5-year-old suffers from a rare genetic disease and scares with his appearance

A mother decided to talk about her daily struggle and the drama of her family as her son has a rare form of genetic illness. “Harlequin fish”, also known as “baby harlequin”, is one of the most serious forms of genetic disease and particularly rare. Little Jared was born with this illness and her mother gives her a daily struggle, with the main purpose of integrating her child into society.

Five-year-old Jayden is experiencing social racism at school as there are mothers who tell their children not to play with him because of his disease, even though he is not contagious. The child has dry skin, appearance is frightening and there is no cure. Although many are not approaching him, Super Jayden has many friends.
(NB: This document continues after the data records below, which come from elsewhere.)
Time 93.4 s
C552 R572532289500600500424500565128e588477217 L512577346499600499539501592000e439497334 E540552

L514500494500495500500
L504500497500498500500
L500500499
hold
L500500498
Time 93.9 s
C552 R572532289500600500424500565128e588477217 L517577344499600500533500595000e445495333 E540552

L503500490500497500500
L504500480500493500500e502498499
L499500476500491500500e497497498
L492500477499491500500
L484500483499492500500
His mother, Jane Blackford, said there were children who made him feel bad because they were not approaching him. This is because their mothers have forbidden it. “We were in a park and a woman approached us. He told me to keep my child in the shade because he was burned by the sun. She did not understand what he had and accused me of not being a good mother. Another day, I  heard a mother telling her son to stay away from Jain because of his illness. It breaks my heart, “said 25-year-old Jane.

The woman said the doctors understood that something was going on since Jadeen was born. She made caesarean and just asked her partner about how their child looks like, he replied: “I can not describe it. It’s like scars. ” “You may be horrified when you see him,” a nurse said. The doctors told me that Jared was very ill and would probably live a few days. Whatever they said, when I saw him, I was shocked. His mouth was open, it was like screaming. His skin was tough and bleeding from everywhere. They told us he has Harlequin fish. His condition was so severe that an infection could easily kill him. The nurse told us not to embrace him, “Jane said.

The 25-year-old said she loved him right away, and with her husband they did not get away from his side. On June 25, 2010, when Jain was just two days away, he put him in the operating room. Doctors had to remove skin from his palms and soles. The parents returned home and the baby was wrapped in gauzes. Every hour they had to change them because they were filled blood. Today Jared has learned to walk while being treated by an exclusive nurse and his mother. He will never be well, he puts lotion everyday and is in danger of dying if his skin is becomes like a stone. Nevertheless he has friends and goes to kindergarten.